By Randall MellFebruary 7, 2016, 1:31 am

OCALA, Fla. – It was poetic that Ha Na Jang won the Coates Golf Championship Saturday in the rain.

In its two short years hosting an LPGA event, Golden Ocala is becoming the place where victory droughts end.

It’s already a virtual oasis for South Koreans.

A year after Na Yeon Choi got emotional ending her two-year victory drought at Coates, Jang couldn’t hold back tears as she broke through to win her first LPGA title.

It was emotional for Choi because she was under so much pressure to end her winless spell. She said she was so overwhelmed by fan and media criticism, she nearly switched to a 2G cell phone so she couldn’t connect to the Internet and see all the venom.

“I got hurt from reading that stuff,” Choi said.

Jang, 23, faced similar pressure, failing to win in her LPGA rookie season last year with young South Korean rivals Sei Young Kim, Hyo Joo Kim and In Gee Chun all winning in the United States. Jang beat out all three of those players for the Korean LPGA Player of the Year Award in 2013 but the best Jang could do on the American-based tour last year was four frustrating second-place finishes. Those near misses included her runner-up finish at Coates last year in her LPGA debut.

“Finishing second four times, it’s been heartbreaking,” Jang said. “I put a lot of pressure on myself, but I worked very hard. Finally, I got there and have the win.”

Jang’s animated personality, with her array of fist pumps and quick smile, has caught the attention of fellow pros. With her victory Saturday, she got the attention of a lot of golf fans outside Korea who may not have known who she was.

Coates Golf Championship: Articles, photos and videos

When Jang’s last putt fell sealing her victory Sunday, she let loose what she called a “Samurai Lasso” victory celebration. It was even more elaborate than Chi Chi Rodriguez’ sword-sheathing routine.

“I’m just talking the Samurai, the Japanese Samurai,” Jang said.

Jang said she was inspired by Japanese players and a YouTube video of the “Ideal Golf Swing Follow Through” that she saw a couple weeks ago.

“So I try lasso after my putt,” Jang said. “I think it looks like really fun.”

Jang won going wire to wire, leading or sharing the lead after every round. She outdueled Rolex world No. 1 Lydia Ko to get this first victory. Jang and Ko shared the lead going into the final round, but Jang pulled away from the 18-year-old early Saturday, as Ko uncharacteristically struggled. Even Ko was enamored with Jang’s bubbly personality. Jang said she was emboldened with Ko pushing her on.

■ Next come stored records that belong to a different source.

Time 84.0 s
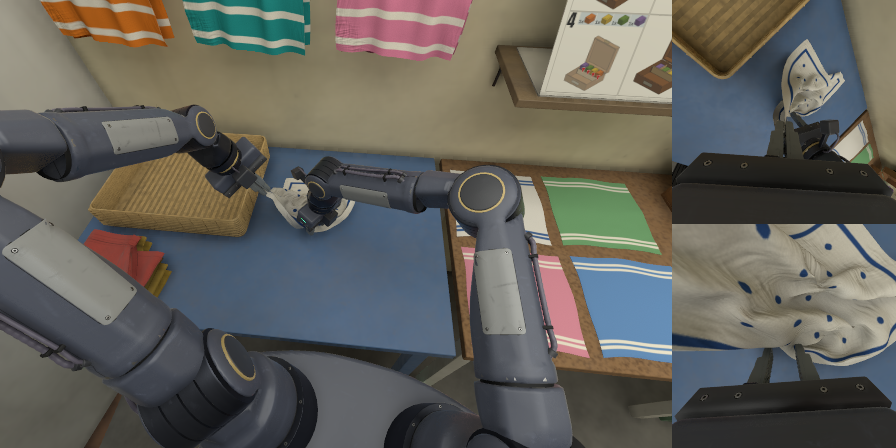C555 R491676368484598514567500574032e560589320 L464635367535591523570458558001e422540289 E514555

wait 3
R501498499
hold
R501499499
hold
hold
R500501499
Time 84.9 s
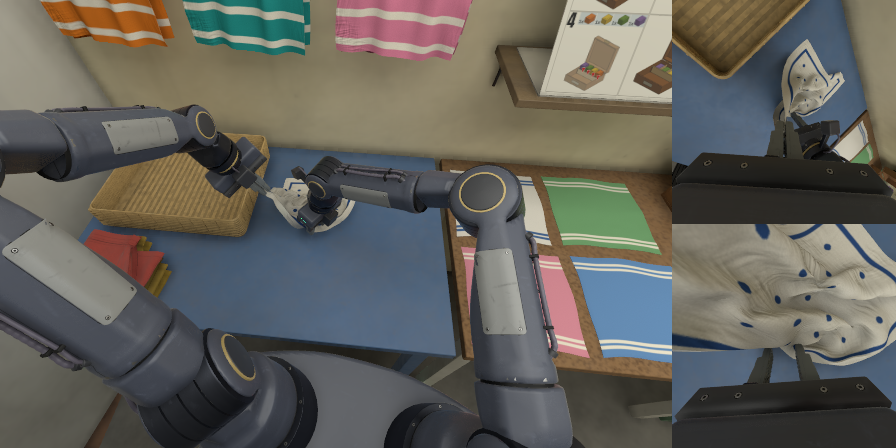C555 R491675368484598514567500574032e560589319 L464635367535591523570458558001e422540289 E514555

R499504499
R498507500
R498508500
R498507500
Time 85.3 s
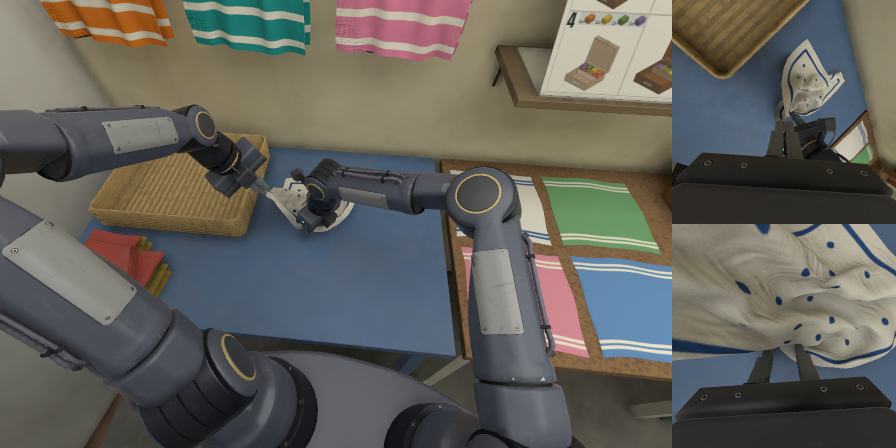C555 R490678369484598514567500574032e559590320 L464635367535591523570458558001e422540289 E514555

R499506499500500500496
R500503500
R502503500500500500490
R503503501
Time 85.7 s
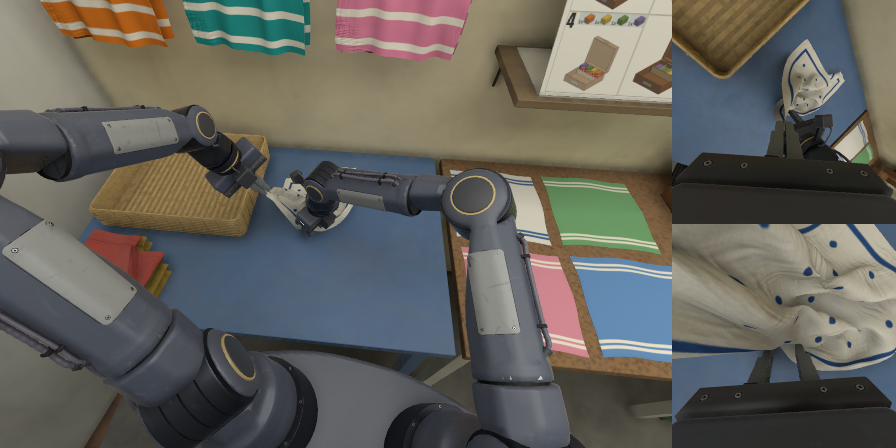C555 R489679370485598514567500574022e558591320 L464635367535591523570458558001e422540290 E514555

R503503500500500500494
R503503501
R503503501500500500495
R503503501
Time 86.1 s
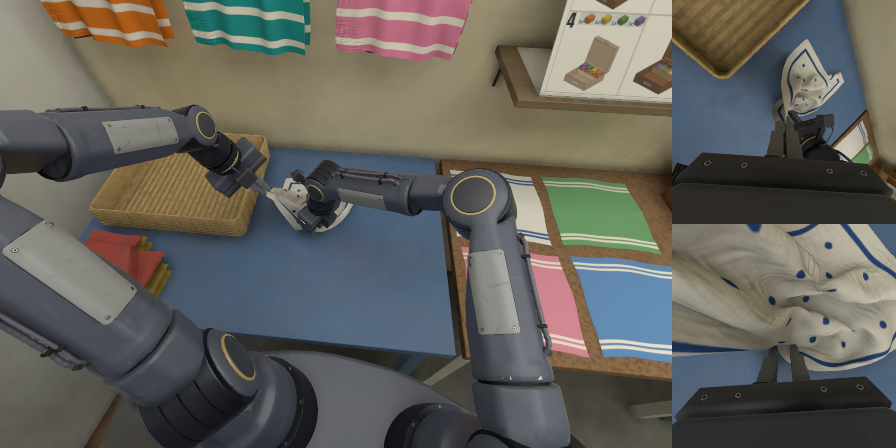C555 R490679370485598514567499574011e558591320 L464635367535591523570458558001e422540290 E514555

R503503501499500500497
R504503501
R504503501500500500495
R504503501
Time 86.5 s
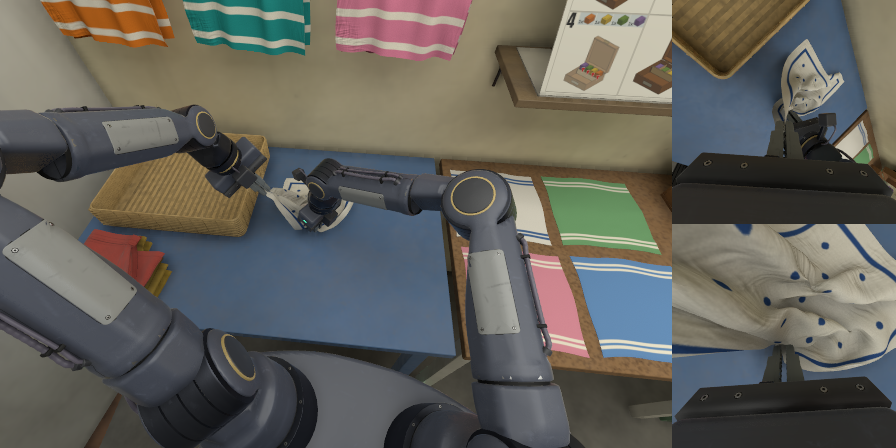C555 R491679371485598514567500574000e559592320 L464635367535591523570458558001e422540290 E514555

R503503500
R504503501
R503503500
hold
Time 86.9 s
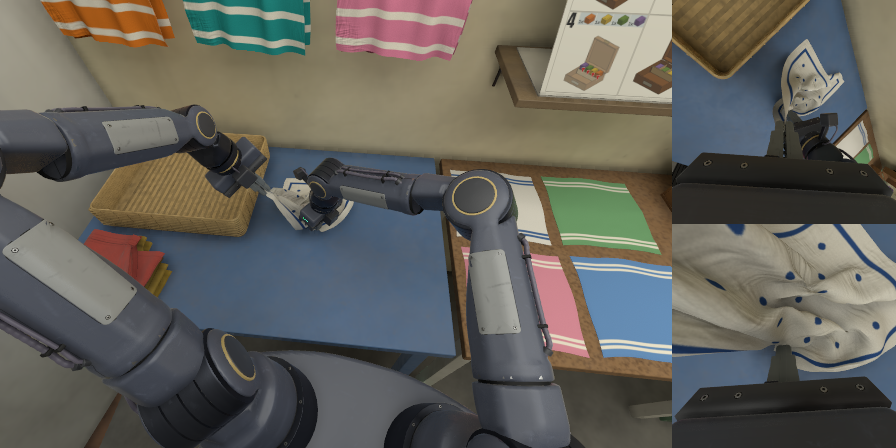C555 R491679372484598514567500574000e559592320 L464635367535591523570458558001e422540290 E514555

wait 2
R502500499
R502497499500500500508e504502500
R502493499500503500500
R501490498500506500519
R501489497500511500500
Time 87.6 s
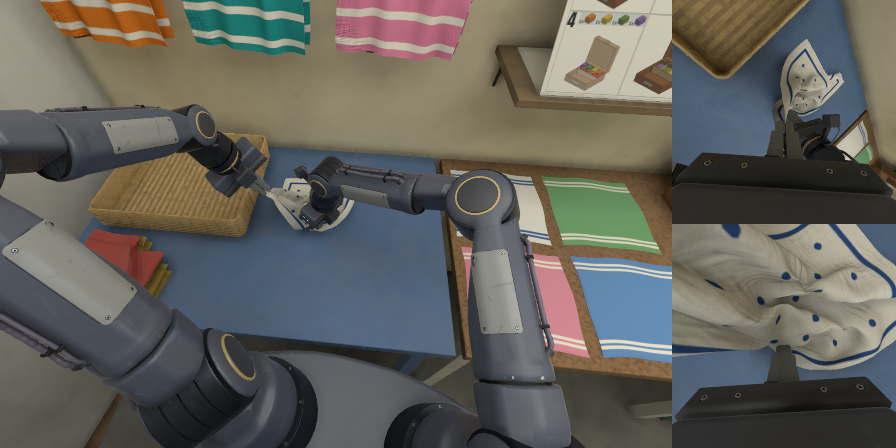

“She’s like, 'Ha Na, you can do it! Keep going, keep going,'” Jang said.

Jang had to hold off a pair of gifted phenoms in the end with 18-year-old Brooke Henderson making a strong final-round charge. Jang headed to the 18th tee one shot ahead of Henderson, who was in the clubhouse waiting to see how Jang closed.

“Too much pressure in my mind,” Jang said of stepping over a wedge 110 yards from the flagstick at the 18th.

Jang confidently stuck that last wedge to 6 feet, setting up a closing birdie that gave her a two-shot victory over Henderson.

“She played great right from the start,” Henderson said. “I’m happy for her to win out here.”

Ko enjoyed Jang’s celebration like everyone else.

“Yeah, I’ve never seen that before,” Ko said. “I don’t know how anyone can beat that. It was almost like James Hahn’s Gangnam Style a few years ago. I don’t know who would think of that.”

Ko was impressed at how Jang handled the steady and sometimes heavy rain through the second half of the round.

“Ha Na finished really, really close to winning so many times,” Ko said. “Everyone is happy for her, someone who really deserves it. She’s super talented, and she so deserved this.”

Jang got teary eyed leaving the 18th green looking for her father, Chang Ho Jang. She said even through some recent disagreements and struggles over changes to her game, her father has always encouraged her.

“My dad, every day, every week, is there for me,” Jang said.

Kevin Kim is Jang’s new swing coach. They didn’t begin working together until six weeks ago.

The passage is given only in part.